Imagine if you had been playing ME2 and just entered the big nasty scary relay and got a tense scene of hurtling through super-space and then - you got a black screen with 'Please insert $60 to continue'. You'd need to buy a new monitor, because you would have just punched a hole in yours.

I threw a book across the room once and swore never to read anything by the author again because it ended with absolutely everything the heroes had done up to that point having been utterly pointless, plz buy the next book. No. Screw you.

Let's put it this way. Epic stories are designed to stimulate the emotions. If you work up the reader's emotions and cut them off in a very badly-resolved way, you should not be surprised that they go crazy.

Now, do players have the "right" to "force" developers to make things end better? No, not really, and the idea of lawsuits to get your money back from a shitty ending is just stupid IMO. On the other hand, there are circumstances where I feel it's quite reasonable to be angry and insulted by what you've just played/read/watched. And if you feel insulted, obviously you should feel free to express that.

2 comments:

Anonymous said...

name names!
What book did you throw across the room and what movie was going to end with everyone dying?
Sherlock Holmes was killed off and resurrected cos Arthur needed some money.

Whiner said...

But if I name names someone might argue with me that it's a great book, or laugh at me for having read it in the first place! :)

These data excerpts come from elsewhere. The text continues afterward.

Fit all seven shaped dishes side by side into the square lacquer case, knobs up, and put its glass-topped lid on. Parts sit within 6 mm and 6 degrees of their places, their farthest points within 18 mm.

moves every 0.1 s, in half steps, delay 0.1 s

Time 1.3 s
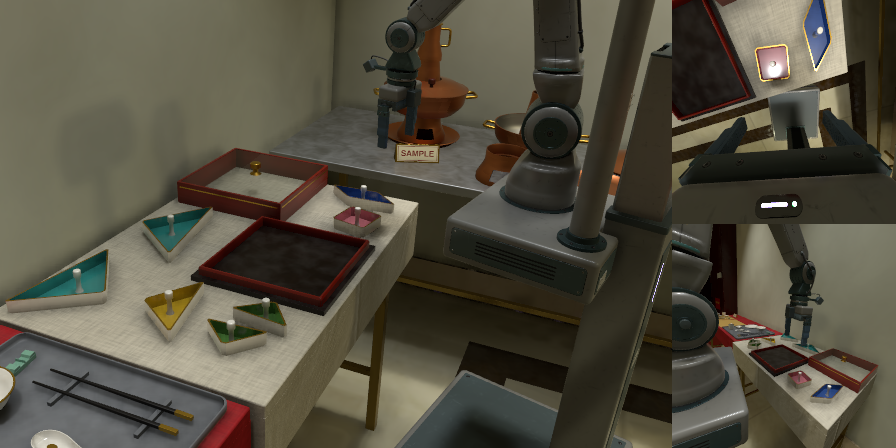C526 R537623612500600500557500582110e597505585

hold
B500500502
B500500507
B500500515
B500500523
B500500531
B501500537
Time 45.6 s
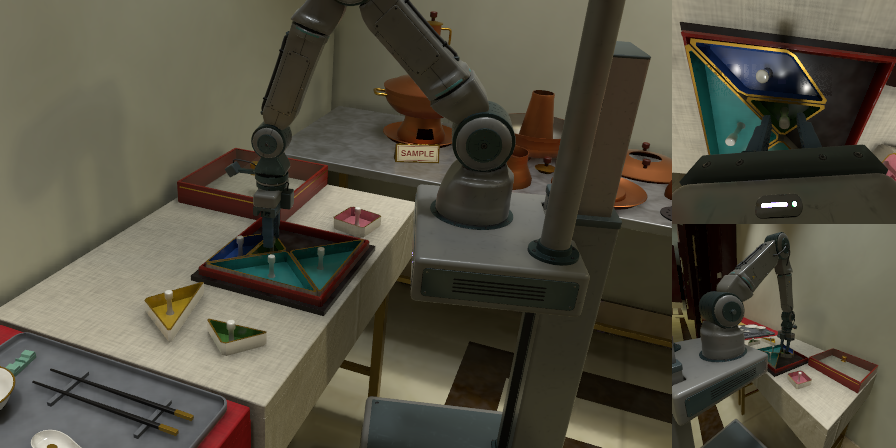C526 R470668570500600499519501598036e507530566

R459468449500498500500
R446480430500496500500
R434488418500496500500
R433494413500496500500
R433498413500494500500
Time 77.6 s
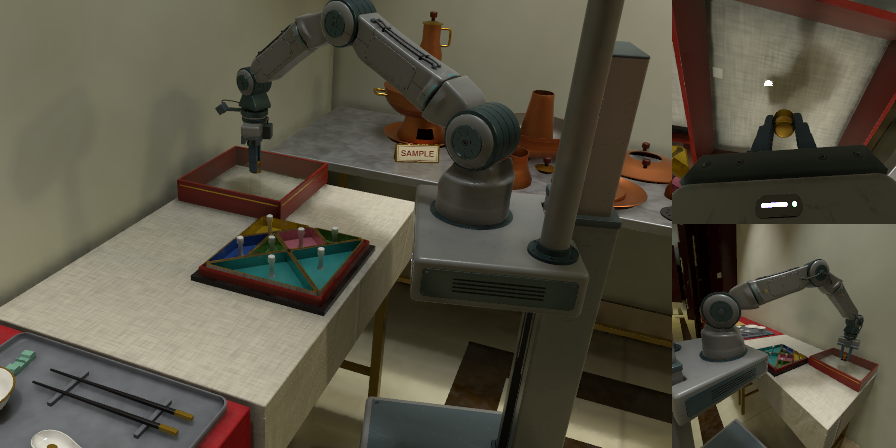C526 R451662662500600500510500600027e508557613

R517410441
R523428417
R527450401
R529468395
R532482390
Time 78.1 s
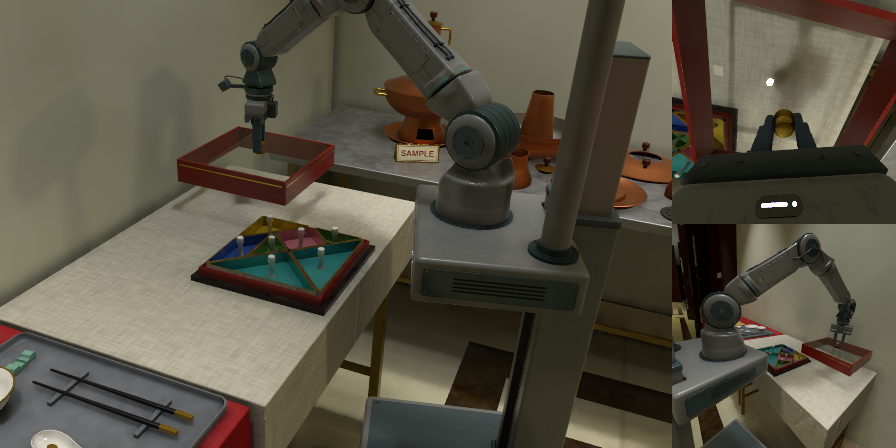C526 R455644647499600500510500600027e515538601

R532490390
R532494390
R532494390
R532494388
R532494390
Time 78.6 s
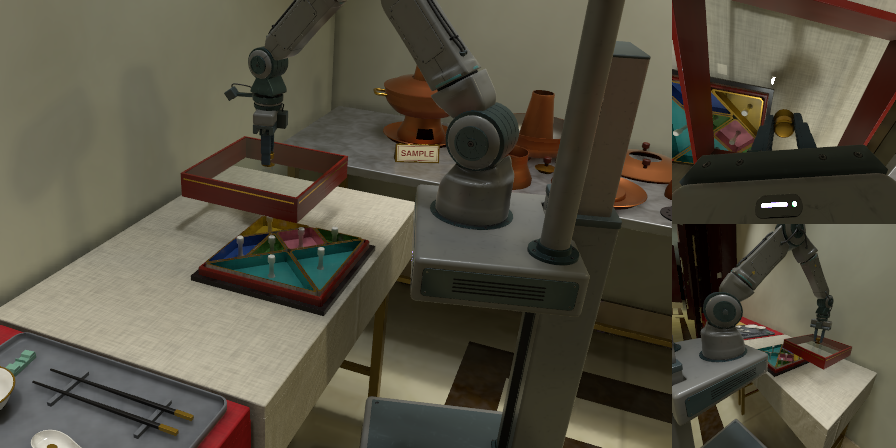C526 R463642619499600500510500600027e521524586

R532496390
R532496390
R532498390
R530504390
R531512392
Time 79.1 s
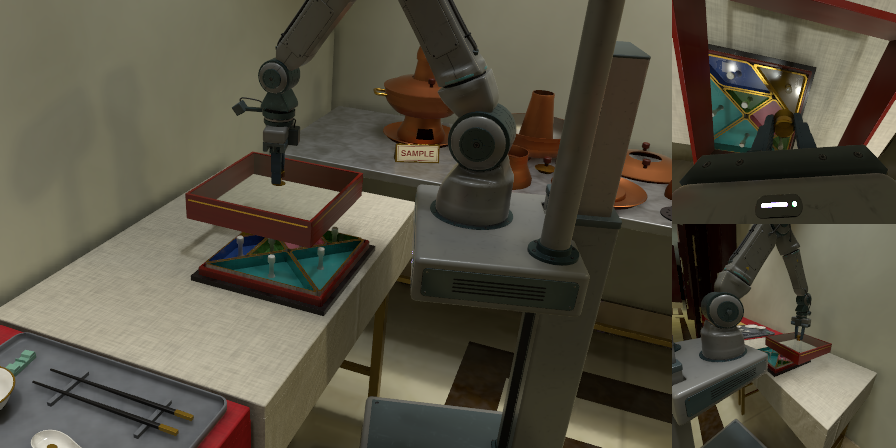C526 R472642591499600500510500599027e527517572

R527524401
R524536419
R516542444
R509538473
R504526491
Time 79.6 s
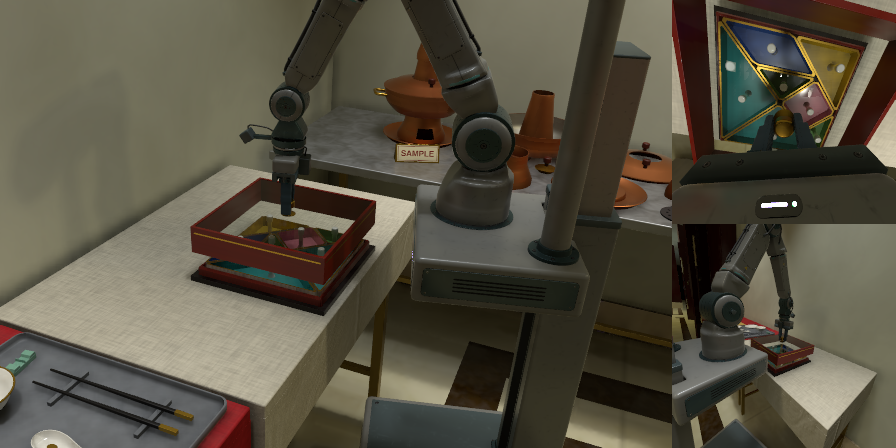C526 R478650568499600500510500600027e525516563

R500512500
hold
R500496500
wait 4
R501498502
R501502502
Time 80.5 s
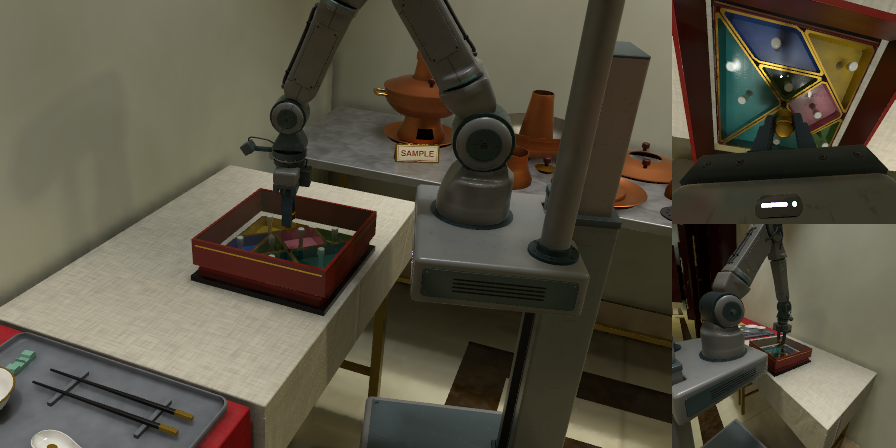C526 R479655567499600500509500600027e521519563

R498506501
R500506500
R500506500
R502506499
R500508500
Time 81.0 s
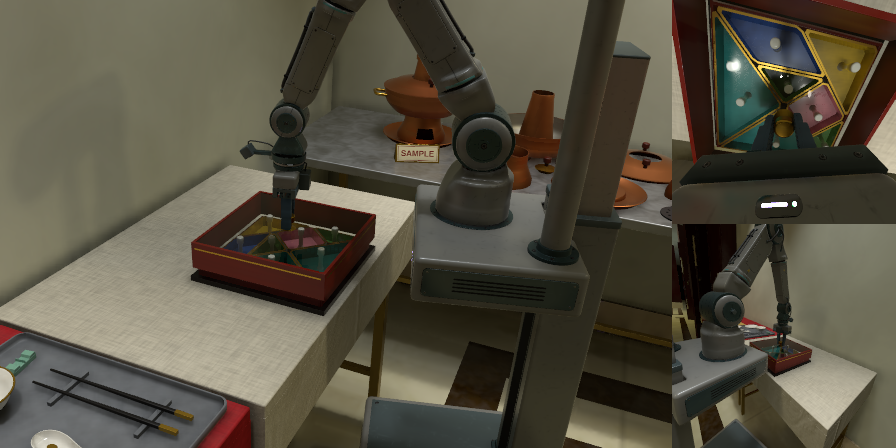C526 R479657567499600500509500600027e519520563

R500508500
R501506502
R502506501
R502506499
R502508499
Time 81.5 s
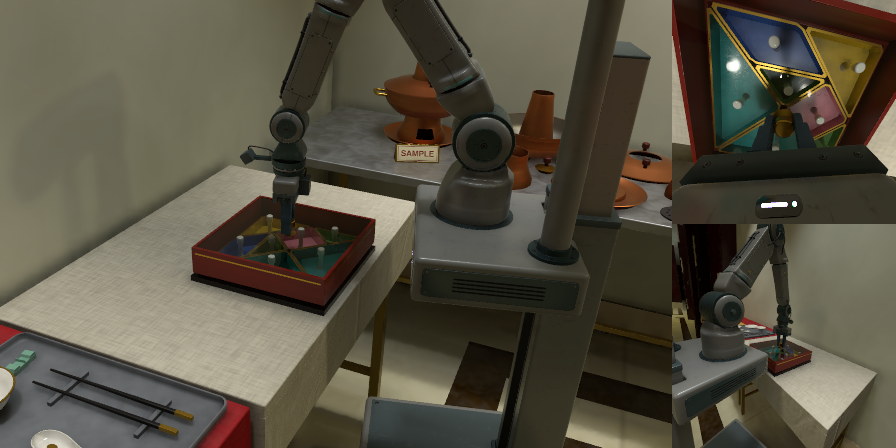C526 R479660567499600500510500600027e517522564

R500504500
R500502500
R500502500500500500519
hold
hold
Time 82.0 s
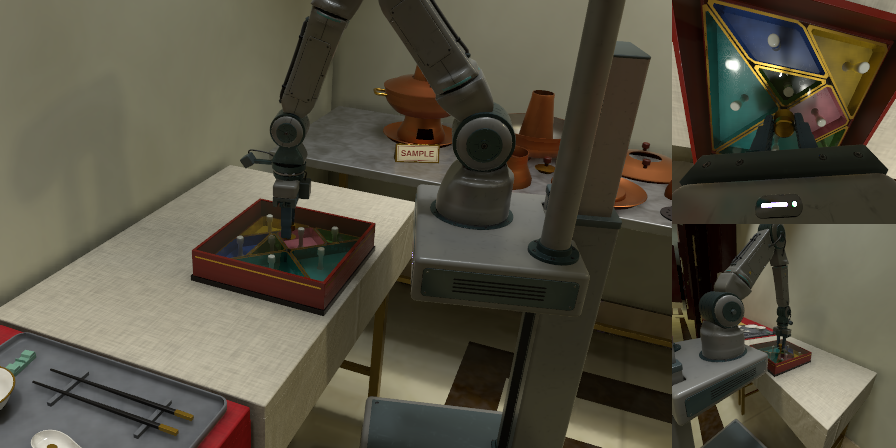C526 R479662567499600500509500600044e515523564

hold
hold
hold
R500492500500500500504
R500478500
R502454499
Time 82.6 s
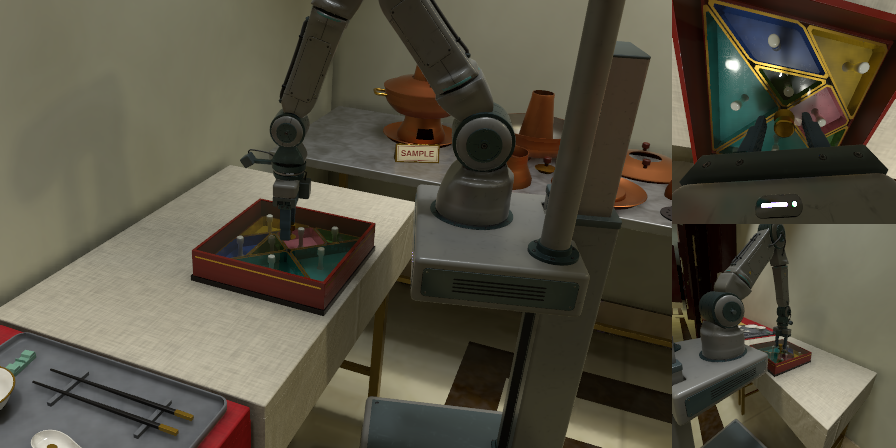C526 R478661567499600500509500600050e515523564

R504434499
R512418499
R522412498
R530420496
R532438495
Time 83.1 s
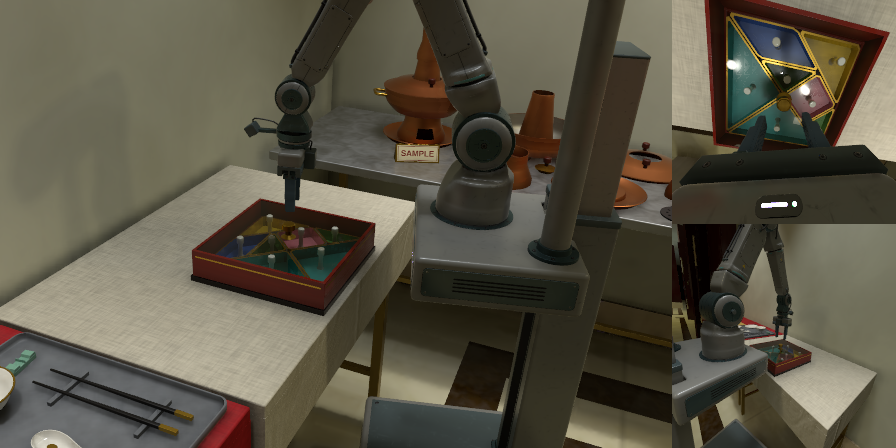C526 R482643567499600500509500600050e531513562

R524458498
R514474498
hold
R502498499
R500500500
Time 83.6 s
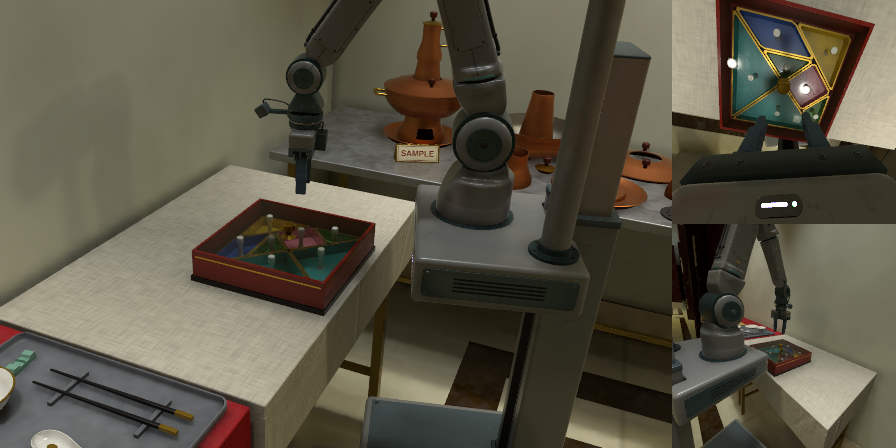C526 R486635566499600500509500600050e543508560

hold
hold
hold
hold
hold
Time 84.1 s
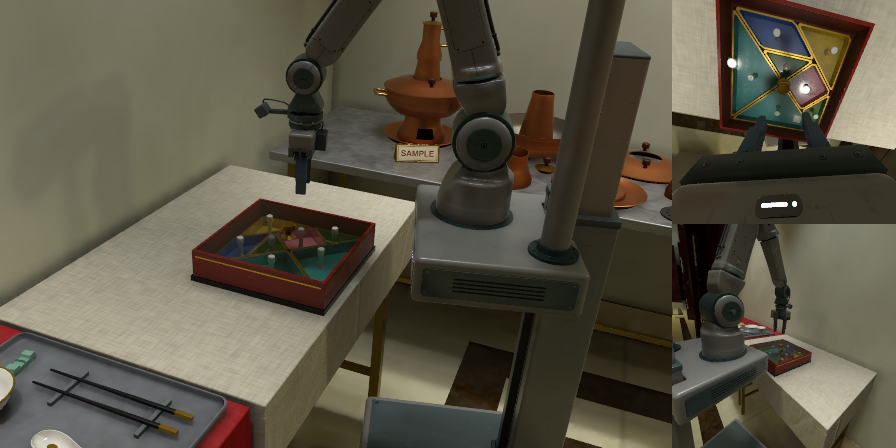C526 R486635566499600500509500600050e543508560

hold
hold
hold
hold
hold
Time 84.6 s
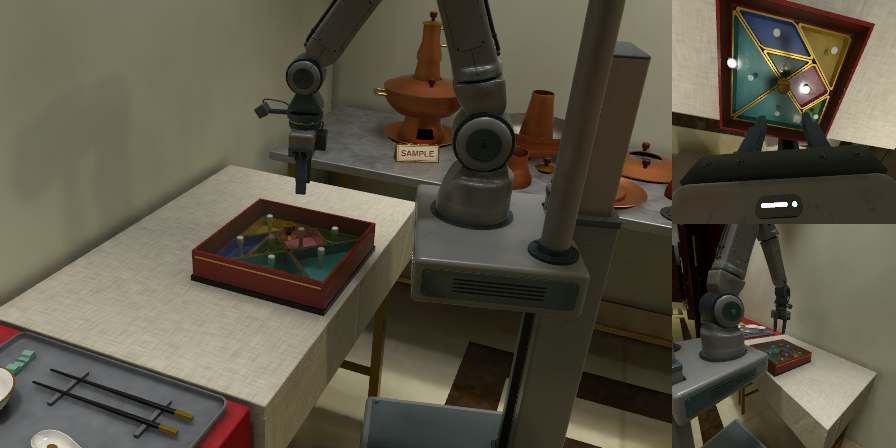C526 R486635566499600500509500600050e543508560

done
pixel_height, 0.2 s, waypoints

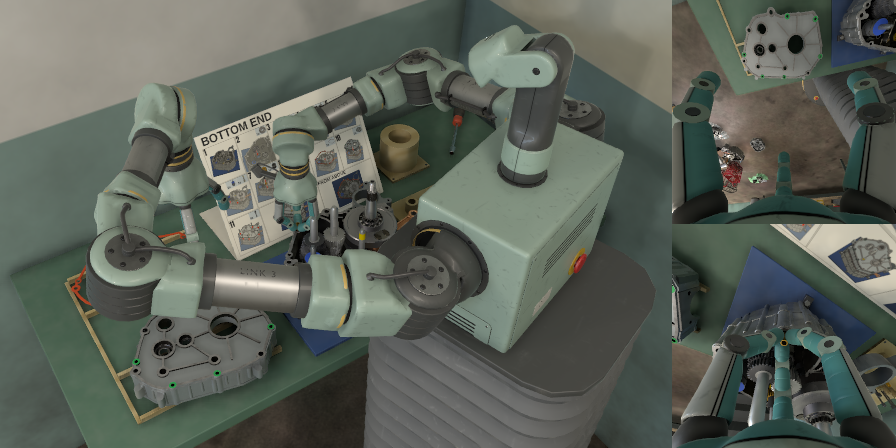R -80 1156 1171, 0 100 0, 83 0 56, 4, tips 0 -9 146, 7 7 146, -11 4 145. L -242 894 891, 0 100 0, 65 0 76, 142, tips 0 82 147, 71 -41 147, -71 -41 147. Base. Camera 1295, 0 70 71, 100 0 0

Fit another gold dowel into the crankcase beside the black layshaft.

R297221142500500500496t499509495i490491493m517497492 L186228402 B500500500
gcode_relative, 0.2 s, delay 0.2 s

The book was "The Witching Hour" by Anne Rice. I am not the only one who felt this way either, although many people still loved the book. Looking at the one-star reviews on Amazon, here's a couple more:

"Finally, the ending is the worst I have ever seen in a book this long. After having read (and suffered) so long, to make the ending essentially a "stay-tuned-for-our-next-book" finish is like pouring acid in the already festering reading wounds of those who somehow managed to make it that far to the end of the book. Ann Rice? Never again."

"But then without warning the main character acts in a way that seems to contradict the developement of the first several hunderd pages. To make matters worse the book ends without explaining this enough. I never read the next book, if that was Anne Rice's intent to catch my interest she should have done it with less of a time investment. I have better things to read."

"Dragging through another novel, simply to see if Mrs. Rice had enough sense to allow Rowan the completion she should have had in book one, is too masochistic for my tastes, I don't care if I'm missing out, count me out."

"This is the worst book I have ever read. Reading it from one end to the other becomes a quest. The whole time, you will repeat to yourself, "she's leading up to something, she's leading up to something..." but she's not. There is no point to this book!"

"Boring, overly long, and, to add insult to injury, the story has no ending. Really, none at all. After the intrepid reader has fought through all this needless grot, he is expected to buy another book to see how the story ends. Sorry, but this was the last time I will purchase Rice's work."